2.1 AI hereby agrees to award to IRCON the work of undertaking to get done and complete the Project right through and including Project Completion and IRCON thereby agrees to get done and complete the said Project right through and including Project Completion within the maximum cost and the time presented and on the other terms & conditions herein contained, employing/utilizing such consultants and/or contractors as may be necessary for the purpose.

5. The details of the scope of work also mention cost estimate, design and detailed engineering, erection and commissioning, installation air-conditioning etc. of particular significance is that the appellant is not to carry out the consulting work for design and other engineering aspects. Clause 2.6 speaks of "the appellant shall appoint a suitable foreign consultant for basic design packages for the hanger." The clause also speaks of appellant engaging "a suitable Indian consultant for detailed designing and engineering". The appellant was also to arrange for procurement of materials, contractors for construction etc. For all these services, the appellant was to be paid 6% of the cost of the project. The learned Counsel for the appellant points out that it is well settled Daelim Industrial Company Limited v. CCE, Vadodara - that construction contracts cannot be subjected to service tax as engineering consultancy, either in their entirety or in part, on the basis that contract involves consultancy also. Learned Counsel also points out that the aforesaid decision of the Tribunal remains confirmed by the Apex Court.

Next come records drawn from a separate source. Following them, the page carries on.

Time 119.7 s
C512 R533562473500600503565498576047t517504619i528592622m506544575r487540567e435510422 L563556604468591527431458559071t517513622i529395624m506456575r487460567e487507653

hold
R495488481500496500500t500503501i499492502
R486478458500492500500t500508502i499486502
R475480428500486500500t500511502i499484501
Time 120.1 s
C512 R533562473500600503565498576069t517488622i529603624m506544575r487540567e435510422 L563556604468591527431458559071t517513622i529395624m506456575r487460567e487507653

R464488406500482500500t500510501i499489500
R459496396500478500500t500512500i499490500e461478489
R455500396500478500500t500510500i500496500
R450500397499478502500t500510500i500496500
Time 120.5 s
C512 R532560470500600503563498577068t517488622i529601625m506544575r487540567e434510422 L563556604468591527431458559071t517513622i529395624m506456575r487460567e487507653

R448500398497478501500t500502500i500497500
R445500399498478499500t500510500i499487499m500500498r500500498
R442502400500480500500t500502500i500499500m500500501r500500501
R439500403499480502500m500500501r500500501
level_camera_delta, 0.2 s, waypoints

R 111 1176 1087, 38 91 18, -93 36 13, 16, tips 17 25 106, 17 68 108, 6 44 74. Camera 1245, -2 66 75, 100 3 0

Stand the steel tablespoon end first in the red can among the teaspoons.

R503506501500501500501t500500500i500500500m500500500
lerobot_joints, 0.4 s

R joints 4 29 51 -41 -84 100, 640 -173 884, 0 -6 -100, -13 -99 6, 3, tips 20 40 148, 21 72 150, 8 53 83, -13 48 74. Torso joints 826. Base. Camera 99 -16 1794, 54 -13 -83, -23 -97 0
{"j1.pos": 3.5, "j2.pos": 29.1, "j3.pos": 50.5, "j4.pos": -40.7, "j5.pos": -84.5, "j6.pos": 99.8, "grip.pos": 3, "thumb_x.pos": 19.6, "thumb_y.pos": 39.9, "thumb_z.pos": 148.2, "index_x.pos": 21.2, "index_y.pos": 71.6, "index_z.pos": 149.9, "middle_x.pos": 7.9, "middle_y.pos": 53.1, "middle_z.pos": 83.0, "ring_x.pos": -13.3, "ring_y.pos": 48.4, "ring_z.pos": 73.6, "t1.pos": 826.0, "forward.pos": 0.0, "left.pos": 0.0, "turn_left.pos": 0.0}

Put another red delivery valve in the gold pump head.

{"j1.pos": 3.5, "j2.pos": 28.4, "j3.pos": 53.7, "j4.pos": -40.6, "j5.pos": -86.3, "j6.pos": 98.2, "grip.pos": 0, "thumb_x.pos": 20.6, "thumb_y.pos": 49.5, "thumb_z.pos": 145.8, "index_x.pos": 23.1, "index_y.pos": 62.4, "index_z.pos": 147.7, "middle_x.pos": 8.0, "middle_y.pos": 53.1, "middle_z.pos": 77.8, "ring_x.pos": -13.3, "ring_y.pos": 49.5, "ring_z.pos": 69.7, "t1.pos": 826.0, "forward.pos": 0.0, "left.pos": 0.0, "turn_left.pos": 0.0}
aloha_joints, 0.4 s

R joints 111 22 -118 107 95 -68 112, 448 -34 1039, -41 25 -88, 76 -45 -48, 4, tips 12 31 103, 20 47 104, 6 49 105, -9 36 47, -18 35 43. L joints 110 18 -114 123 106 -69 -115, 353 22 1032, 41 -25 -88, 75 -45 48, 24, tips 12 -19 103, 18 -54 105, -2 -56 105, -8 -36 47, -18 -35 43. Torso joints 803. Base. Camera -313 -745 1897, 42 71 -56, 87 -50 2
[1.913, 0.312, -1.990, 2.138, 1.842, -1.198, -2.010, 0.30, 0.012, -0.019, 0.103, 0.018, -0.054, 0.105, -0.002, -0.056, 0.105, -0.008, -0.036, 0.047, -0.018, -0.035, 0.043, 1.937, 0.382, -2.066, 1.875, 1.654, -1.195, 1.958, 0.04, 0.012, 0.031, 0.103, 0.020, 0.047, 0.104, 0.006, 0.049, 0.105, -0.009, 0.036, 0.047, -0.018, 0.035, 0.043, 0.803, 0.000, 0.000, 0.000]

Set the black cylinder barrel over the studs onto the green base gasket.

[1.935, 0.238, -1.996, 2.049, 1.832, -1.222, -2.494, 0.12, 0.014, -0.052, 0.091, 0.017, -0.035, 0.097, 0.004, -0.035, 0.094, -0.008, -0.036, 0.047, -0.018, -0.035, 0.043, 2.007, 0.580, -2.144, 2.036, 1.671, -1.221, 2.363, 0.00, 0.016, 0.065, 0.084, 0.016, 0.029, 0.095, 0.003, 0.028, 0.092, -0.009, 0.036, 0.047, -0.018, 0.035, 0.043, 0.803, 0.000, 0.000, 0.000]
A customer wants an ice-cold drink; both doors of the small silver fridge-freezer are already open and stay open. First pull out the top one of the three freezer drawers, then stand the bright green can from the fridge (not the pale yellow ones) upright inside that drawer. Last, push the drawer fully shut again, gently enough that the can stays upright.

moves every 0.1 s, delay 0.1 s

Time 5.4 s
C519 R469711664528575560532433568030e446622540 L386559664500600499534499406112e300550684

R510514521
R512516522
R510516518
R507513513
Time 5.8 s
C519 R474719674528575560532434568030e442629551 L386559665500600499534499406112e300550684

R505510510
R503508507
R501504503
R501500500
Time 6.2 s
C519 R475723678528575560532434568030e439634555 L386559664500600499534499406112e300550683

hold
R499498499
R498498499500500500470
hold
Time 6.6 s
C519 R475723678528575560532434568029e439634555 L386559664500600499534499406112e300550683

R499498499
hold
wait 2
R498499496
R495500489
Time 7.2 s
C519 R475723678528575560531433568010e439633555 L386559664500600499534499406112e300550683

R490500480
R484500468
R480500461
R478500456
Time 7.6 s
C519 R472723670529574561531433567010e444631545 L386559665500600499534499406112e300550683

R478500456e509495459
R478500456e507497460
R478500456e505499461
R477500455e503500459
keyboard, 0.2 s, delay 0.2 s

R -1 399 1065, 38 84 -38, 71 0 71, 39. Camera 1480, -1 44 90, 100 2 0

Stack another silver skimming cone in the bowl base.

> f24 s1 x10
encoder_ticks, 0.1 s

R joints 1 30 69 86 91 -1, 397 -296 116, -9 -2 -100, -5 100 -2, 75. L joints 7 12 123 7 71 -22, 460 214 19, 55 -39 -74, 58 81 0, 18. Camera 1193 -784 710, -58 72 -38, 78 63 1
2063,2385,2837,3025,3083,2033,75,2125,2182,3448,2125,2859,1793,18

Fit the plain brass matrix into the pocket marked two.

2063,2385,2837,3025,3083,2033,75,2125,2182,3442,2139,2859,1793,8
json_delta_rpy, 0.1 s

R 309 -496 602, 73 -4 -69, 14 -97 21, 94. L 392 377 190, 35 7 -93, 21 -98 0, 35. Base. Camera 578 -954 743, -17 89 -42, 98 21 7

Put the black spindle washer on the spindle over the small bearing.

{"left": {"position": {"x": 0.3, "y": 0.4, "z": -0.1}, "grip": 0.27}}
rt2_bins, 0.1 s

6. As already noted, the appellant's contract with Air India was to manage a construction project in its entirety. It was to locate various experts for the work, get drawings etc. prepared and procure materials and supervise construction. Thus, basically it was a project management role. Naturally, in an advanced civil construction project, engineering expertise would be involved. But contract is not for obtaining the appellant's expertise as a consultant. It is for project management. The appellant is right in the contention that such construction contracts cannot be subjected to service tax as consulting engineering service, either as a whole or in part. This position remains covered by the decision in the case of Daelim Industrial Company Limited (supra).

7. In view of what is stated above, the service tax demand and the imposition of penalties on the appellant are not sustainable. The impugned order is, therefore, set aside and the appeal is allowed with consequential relief, if any, to the appellant.